These seem to be valid concerns.

> AFAICS, we could do that by:
>
> 1. De-supporting platforms that have this problem, or
> 2. Introducing new typalign values, as Noah proposed back on April 2, or
> 3. Somehow forcing values that are sometimes 4-byte aligned and
> sometimes 8-byte aligned to be 8-byte alignment on all platforms

Introducing new typalign values seems a good idea to me as it's more
future-proof. Will this item be for PG16, right?
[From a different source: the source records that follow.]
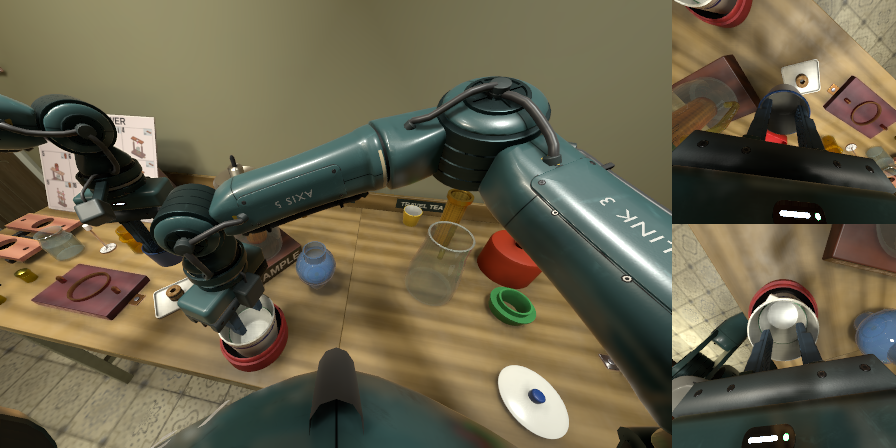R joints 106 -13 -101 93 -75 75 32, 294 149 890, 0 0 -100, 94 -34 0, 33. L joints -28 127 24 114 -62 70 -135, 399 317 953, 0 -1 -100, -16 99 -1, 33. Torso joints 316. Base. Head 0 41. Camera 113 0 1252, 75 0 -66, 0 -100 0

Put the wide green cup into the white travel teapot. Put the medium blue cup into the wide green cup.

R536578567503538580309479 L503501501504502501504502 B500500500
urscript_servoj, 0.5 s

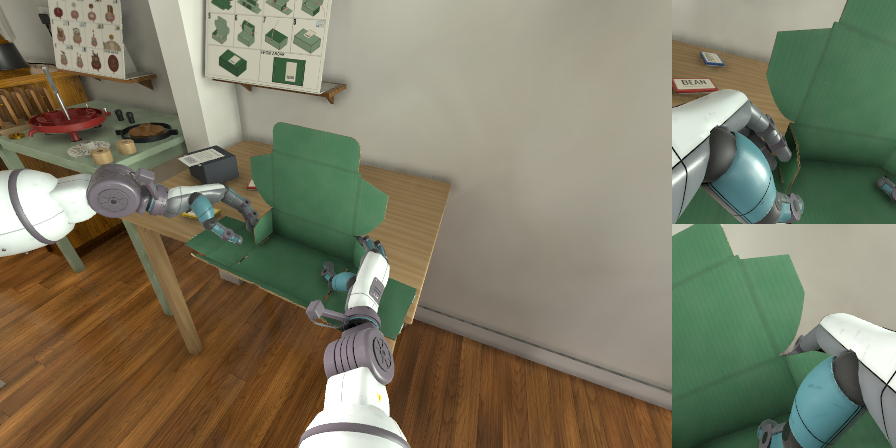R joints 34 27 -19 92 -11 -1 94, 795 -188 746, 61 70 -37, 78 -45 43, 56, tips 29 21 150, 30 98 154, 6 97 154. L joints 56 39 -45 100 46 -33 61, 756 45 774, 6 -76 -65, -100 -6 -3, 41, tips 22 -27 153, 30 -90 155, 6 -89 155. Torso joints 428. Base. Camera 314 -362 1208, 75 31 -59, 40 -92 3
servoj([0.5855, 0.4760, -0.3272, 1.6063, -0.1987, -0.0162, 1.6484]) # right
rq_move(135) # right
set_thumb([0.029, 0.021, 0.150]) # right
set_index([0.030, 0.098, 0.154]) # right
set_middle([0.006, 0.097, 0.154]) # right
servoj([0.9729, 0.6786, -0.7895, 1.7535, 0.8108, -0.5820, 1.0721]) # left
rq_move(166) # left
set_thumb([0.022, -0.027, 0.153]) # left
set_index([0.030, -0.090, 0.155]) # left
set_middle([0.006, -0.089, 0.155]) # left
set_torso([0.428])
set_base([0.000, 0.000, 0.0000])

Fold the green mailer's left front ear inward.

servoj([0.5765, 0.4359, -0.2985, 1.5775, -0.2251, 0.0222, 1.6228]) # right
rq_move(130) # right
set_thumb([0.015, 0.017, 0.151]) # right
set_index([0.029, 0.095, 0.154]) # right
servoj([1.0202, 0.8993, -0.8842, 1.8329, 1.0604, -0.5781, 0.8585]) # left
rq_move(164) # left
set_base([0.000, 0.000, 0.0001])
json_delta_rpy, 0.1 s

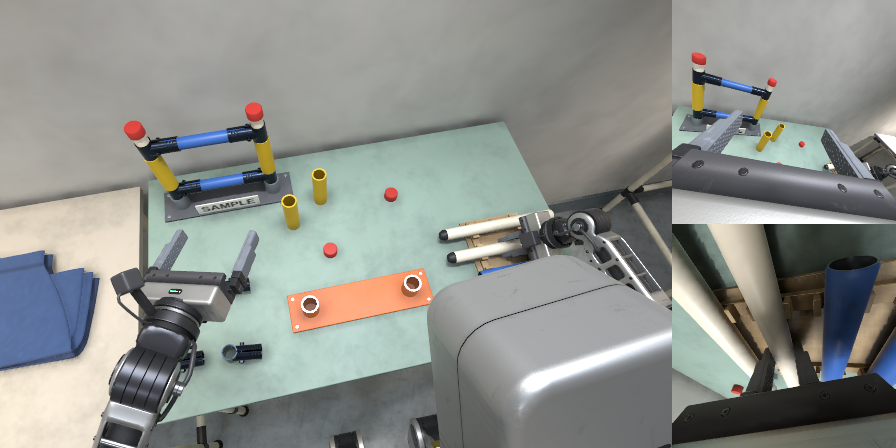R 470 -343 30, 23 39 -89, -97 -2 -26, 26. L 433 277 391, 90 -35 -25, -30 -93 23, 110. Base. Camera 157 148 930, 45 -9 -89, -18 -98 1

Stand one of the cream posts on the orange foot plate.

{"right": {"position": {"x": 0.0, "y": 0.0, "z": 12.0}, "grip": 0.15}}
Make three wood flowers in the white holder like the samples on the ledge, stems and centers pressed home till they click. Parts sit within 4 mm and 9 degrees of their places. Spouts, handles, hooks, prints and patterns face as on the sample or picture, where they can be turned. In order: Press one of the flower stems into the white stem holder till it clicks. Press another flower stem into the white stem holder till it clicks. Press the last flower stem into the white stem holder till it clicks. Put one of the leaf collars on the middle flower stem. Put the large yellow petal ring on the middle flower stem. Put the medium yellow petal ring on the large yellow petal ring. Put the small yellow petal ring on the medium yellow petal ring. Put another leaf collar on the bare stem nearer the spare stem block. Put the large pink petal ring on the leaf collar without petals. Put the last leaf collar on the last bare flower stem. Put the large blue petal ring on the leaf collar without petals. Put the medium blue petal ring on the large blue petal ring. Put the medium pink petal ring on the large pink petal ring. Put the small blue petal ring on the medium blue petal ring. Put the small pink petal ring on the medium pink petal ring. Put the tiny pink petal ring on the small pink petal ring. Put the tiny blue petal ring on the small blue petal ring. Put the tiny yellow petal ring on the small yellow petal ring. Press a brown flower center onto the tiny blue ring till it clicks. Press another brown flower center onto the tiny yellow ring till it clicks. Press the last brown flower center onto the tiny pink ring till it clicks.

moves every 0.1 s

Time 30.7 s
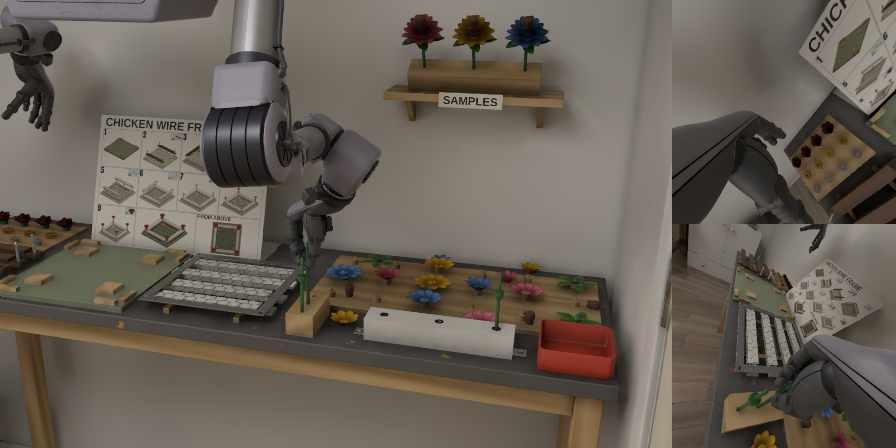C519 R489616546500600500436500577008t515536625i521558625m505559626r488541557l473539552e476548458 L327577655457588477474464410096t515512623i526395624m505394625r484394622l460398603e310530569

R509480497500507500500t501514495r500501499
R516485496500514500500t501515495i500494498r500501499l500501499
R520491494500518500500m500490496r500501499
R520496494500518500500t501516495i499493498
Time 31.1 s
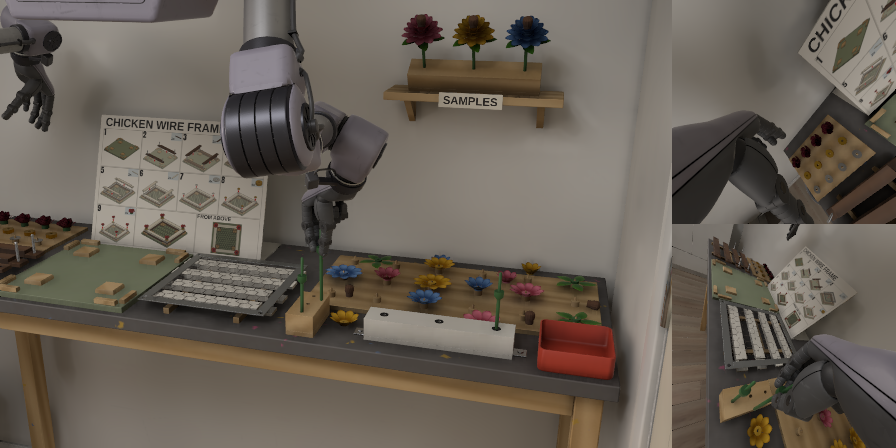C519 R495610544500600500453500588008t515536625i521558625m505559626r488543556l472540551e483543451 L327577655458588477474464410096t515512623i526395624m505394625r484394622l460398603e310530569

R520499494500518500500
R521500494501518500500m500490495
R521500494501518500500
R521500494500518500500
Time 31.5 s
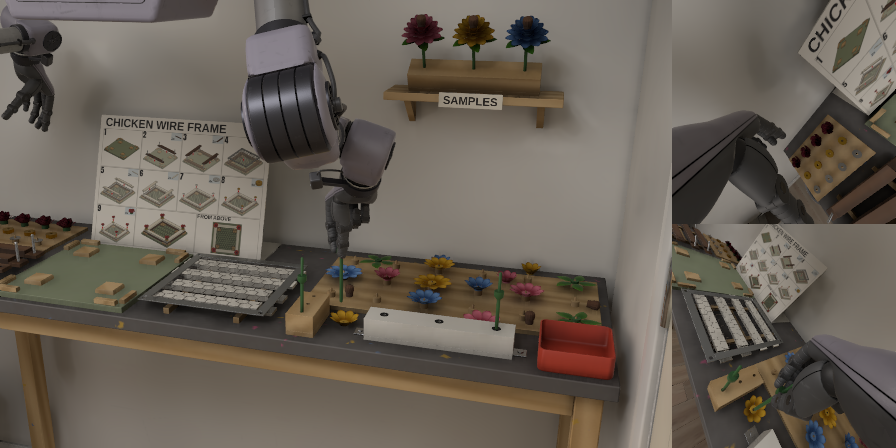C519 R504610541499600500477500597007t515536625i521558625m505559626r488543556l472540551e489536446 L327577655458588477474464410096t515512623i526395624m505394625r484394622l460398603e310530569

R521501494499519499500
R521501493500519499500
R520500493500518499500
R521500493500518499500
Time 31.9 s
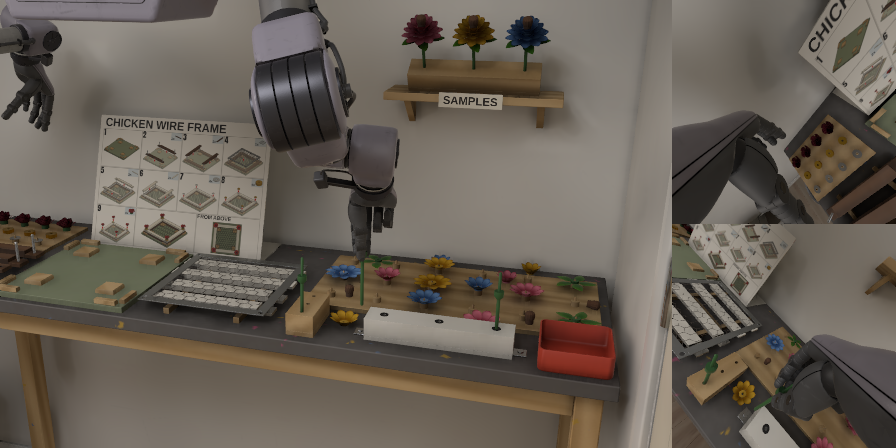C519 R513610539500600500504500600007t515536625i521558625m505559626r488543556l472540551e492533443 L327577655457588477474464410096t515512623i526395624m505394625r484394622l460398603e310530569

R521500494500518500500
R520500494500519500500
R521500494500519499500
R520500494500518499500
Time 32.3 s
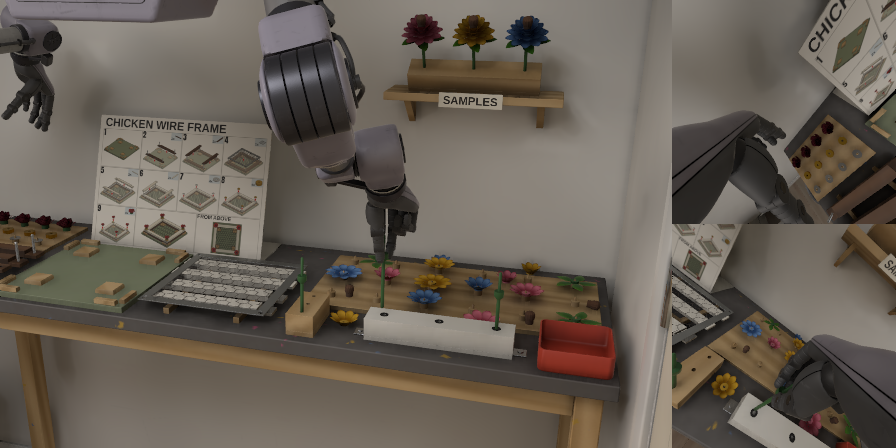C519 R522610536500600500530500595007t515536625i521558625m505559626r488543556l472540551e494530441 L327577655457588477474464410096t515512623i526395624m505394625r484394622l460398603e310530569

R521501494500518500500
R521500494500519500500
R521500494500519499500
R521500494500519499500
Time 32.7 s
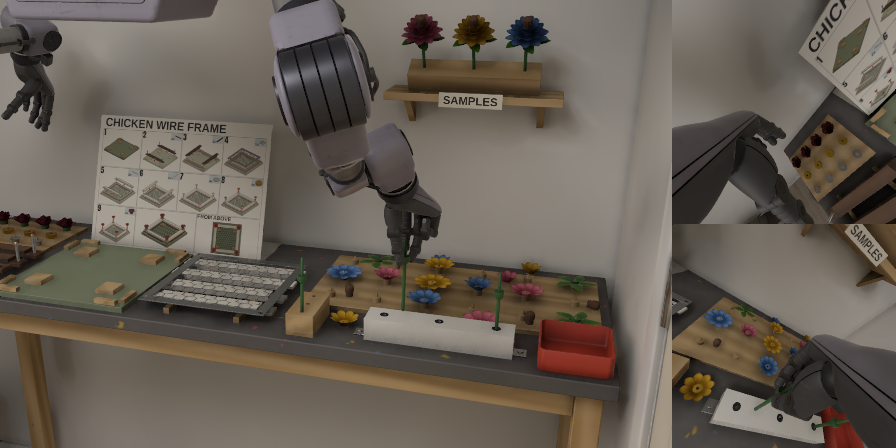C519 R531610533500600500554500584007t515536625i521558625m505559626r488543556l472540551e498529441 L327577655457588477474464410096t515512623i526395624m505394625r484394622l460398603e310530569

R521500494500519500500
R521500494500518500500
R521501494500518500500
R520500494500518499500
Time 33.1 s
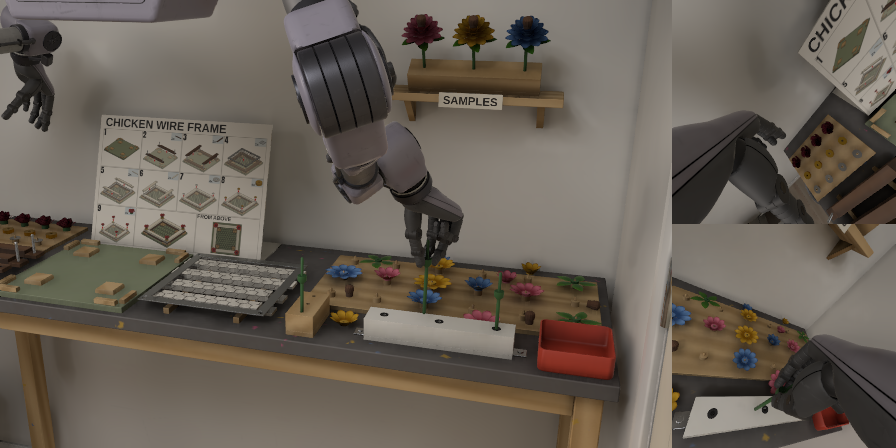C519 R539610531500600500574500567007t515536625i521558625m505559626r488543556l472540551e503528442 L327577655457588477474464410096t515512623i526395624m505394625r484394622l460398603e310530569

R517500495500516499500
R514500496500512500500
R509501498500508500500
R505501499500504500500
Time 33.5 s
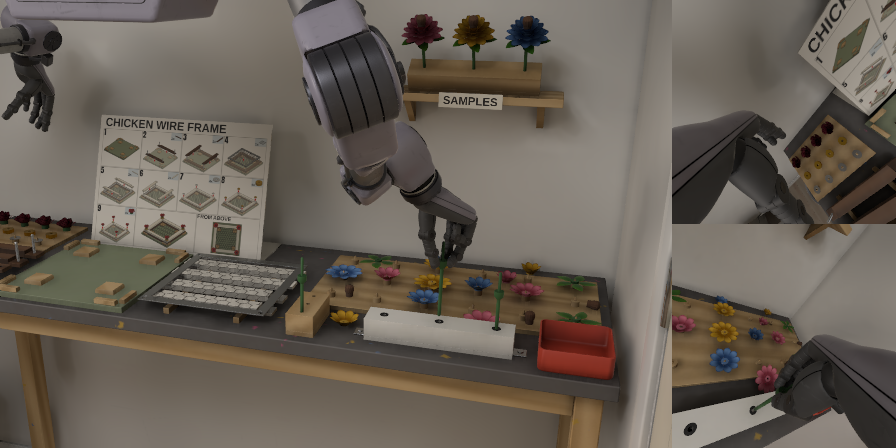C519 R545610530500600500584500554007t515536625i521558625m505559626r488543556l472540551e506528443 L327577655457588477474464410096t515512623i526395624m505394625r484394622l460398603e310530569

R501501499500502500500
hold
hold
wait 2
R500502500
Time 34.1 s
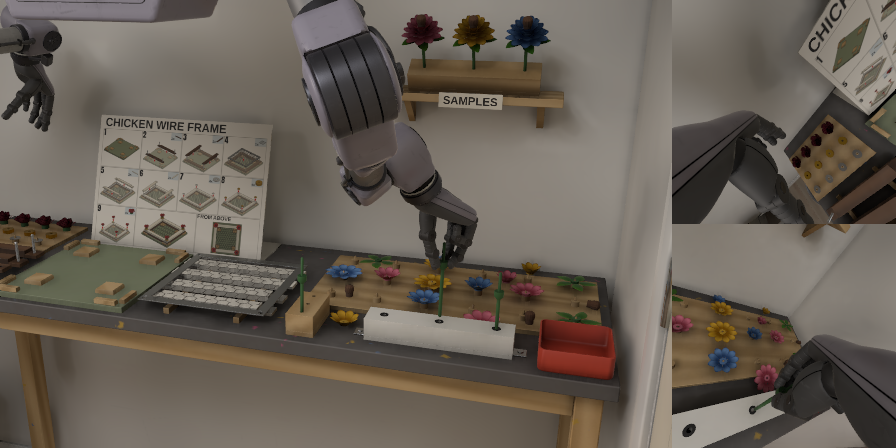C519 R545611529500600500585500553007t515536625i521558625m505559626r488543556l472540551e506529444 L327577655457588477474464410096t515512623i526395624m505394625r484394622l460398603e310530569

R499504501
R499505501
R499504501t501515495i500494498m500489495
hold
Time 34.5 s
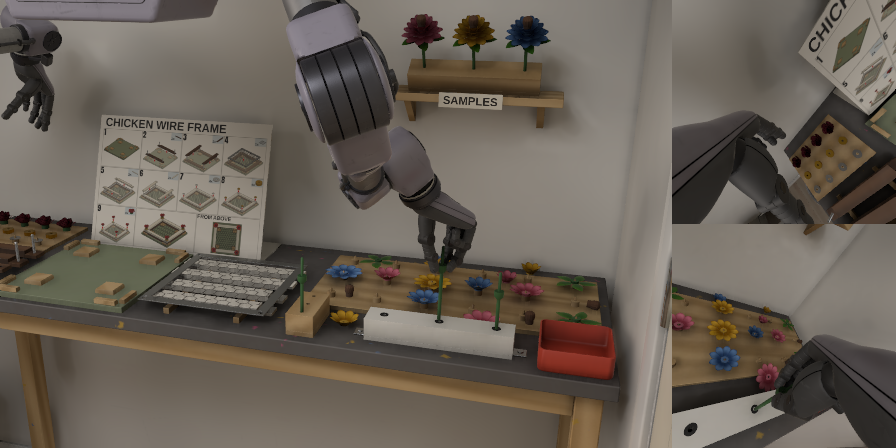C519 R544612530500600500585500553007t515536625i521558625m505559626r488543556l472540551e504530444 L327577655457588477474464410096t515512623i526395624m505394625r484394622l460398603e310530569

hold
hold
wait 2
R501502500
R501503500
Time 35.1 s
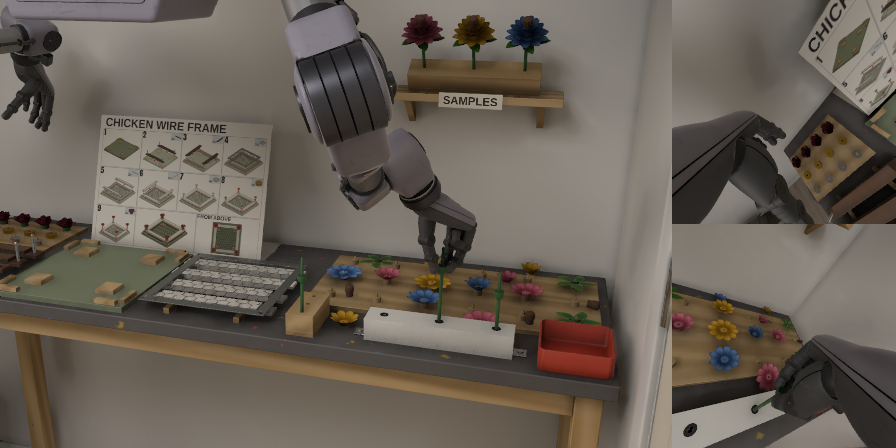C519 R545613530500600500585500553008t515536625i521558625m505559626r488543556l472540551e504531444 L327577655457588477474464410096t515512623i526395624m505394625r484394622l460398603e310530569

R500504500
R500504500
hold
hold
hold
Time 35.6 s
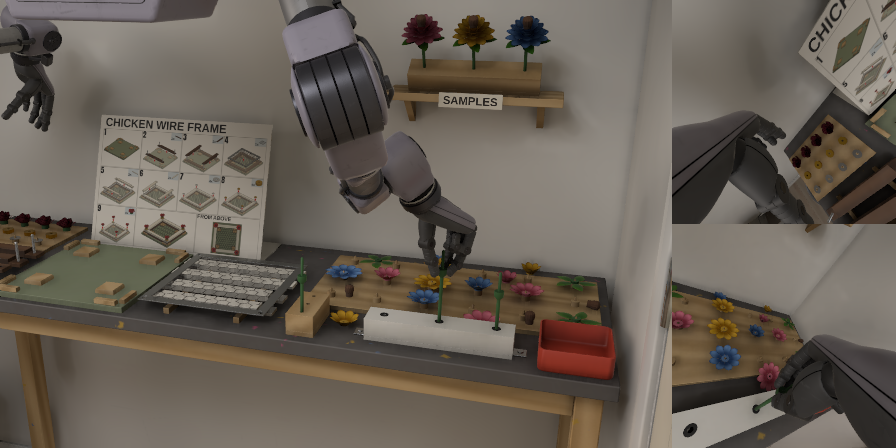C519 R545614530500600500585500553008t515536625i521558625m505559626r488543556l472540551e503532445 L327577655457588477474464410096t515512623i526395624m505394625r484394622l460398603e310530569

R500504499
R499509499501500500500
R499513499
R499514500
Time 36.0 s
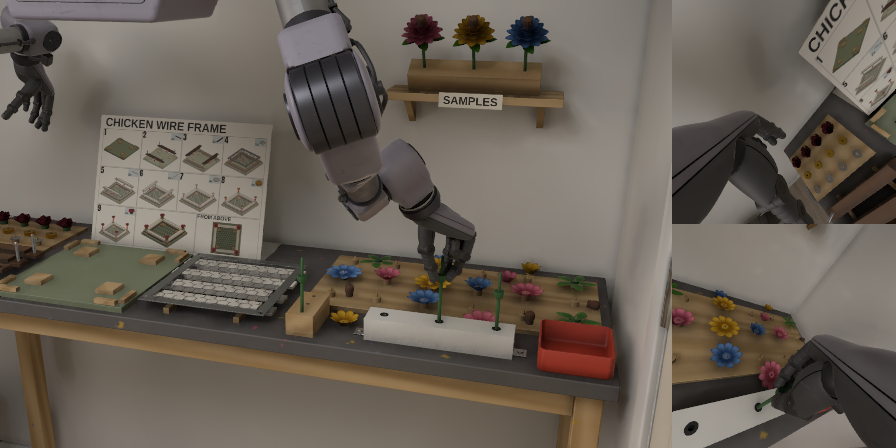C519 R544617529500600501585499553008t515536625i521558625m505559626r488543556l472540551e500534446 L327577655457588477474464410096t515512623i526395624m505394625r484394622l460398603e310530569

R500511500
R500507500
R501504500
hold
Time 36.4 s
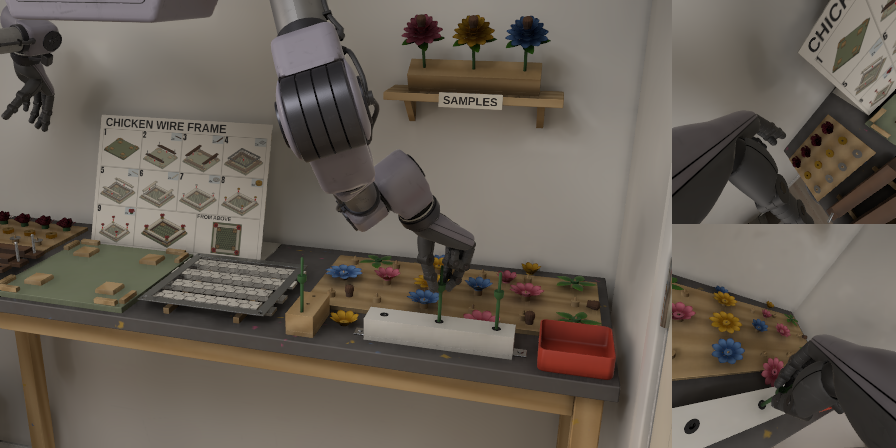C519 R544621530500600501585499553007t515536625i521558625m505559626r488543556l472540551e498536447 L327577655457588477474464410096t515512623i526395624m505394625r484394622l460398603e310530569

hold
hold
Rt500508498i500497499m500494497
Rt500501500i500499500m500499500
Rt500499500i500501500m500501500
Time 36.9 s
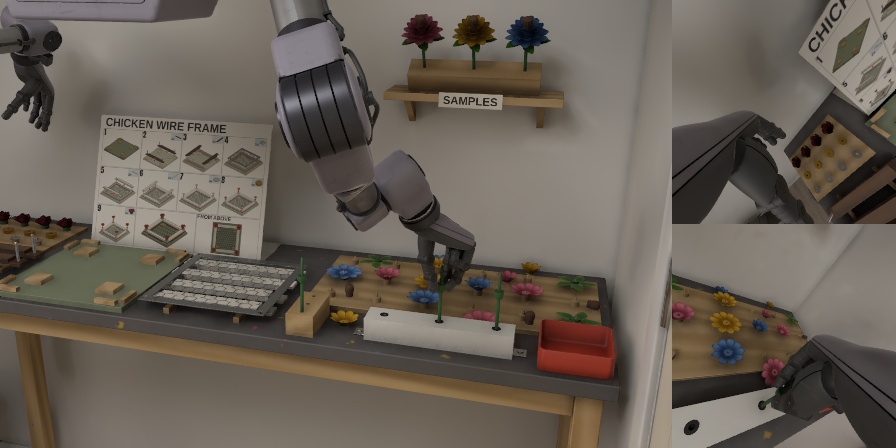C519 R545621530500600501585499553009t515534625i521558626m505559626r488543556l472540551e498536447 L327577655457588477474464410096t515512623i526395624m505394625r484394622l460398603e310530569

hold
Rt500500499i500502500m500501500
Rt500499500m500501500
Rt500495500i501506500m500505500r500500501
The main concern
seems that what this test case enforces would be nuisance when
introducing a new system catalog or a new column to the existing
catalog but given we're in post PG15-beta1 it is unlikely to happen in
PG15.


Regards,

--
Masahiko Sawada
EDB:  https://www.enterprisedb.com/

Re: Skipping logical replication transactions on subscriber side

От

Robert Haas

Дата:

15 июня 2022 г., 20:27:06

On Tue, Jun 14, 2022 at 3:54 AM Masahiko Sawada <sawada.mshk@gmail.com> wrote:
> > AFAICS, we could do that by:
> >
> > 1. De-supporting platforms that have this problem, or
> > 2. Introducing new typalign values, as Noah proposed back on April 2, or
> > 3. Somehow forcing values that are sometimes 4-byte aligned and
> > sometimes 8-byte aligned to be 8-byte alignment on all platforms
>
> Introducing new typalign values seems a good idea to me as it's more
> future-proof. Will this item be for PG16, right? The main concern
> seems that what this test case enforces would be nuisance when
> introducing a new system catalog or a new column to the existing
> catalog but given we're in post PG15-beta1 it is unlikely to happen in
> PG15.

I agree that we're not likely to introduce a new typalign value any
sooner than v16. There are a couple of things that bother me about
that solution. One is that I don't know how many different behaviors
exist out there in the wild. If we distinguish the alignment of double
from the alignment of int8, is that good enough, or are there other
data types whose properties aren't necessarily the same as either of
those? The other is that 32-bit systems are already relatively rare
and probably will become more rare until they disappear completely. It
doesn't seem like a ton of fun to engineer solutions to problems that
may go away by themselves with the passage of time. On the other hand,
if the alternative is to live with this kind of ugliness for another 5
years, maybe the time it takes to craft a solution is effort well
spent.

-- 
Robert Haas
EDB: http://www.enterprisedb.com

Re: Skipping logical replication transactions on subscriber side

От

Masahiko Sawada

Дата:

16 июня 2022 г., 10:25:36

On Thu, Jun 16, 2022 at 2:27 AM Robert Haas <robertmhaas@gmail.com> wrote:
>
> On Tue, Jun 14, 2022 at 3:54 AM Masahiko Sawada <sawada.mshk@gmail.com> wrote:
> > > AFAICS, we could do that by:
> > >
> > > 1. De-supporting platforms that have this problem, or
> > > 2. Introducing new typalign values, as Noah proposed back on April 2, or
> > > 3. Somehow forcing values that are sometimes 4-byte aligned and
> > > sometimes 8-byte aligned to be 8-byte alignment on all platforms
> >
> > Introducing new typalign values seems a good idea to me as it's more
> > future-proof. Will this item be for PG16, right? The main concern
> > seems that what this test case enforces would be nuisance when
> > introducing a new system catalog or a new column to the existing
> > catalog but given we're in post PG15-beta1 it is unlikely to happen in
> > PG15.
>
> I agree that we're not likely to introduce a new typalign value any
> sooner than v16. There are a couple of things that bother me about
> that solution. One is that I don't know how many different behaviors
> exist out there in the wild. If we distinguish the alignment of double
> from the alignment of int8, is that good enough, or are there other
> data types whose properties aren't necessarily the same as either of
> those?

Yeah, there might be.

> The other is that 32-bit systems are already relatively rare
> and probably will become more rare until they disappear completely. It
> doesn't seem like a ton of fun to engineer solutions to problems that
> may go away by themselves with the passage of time.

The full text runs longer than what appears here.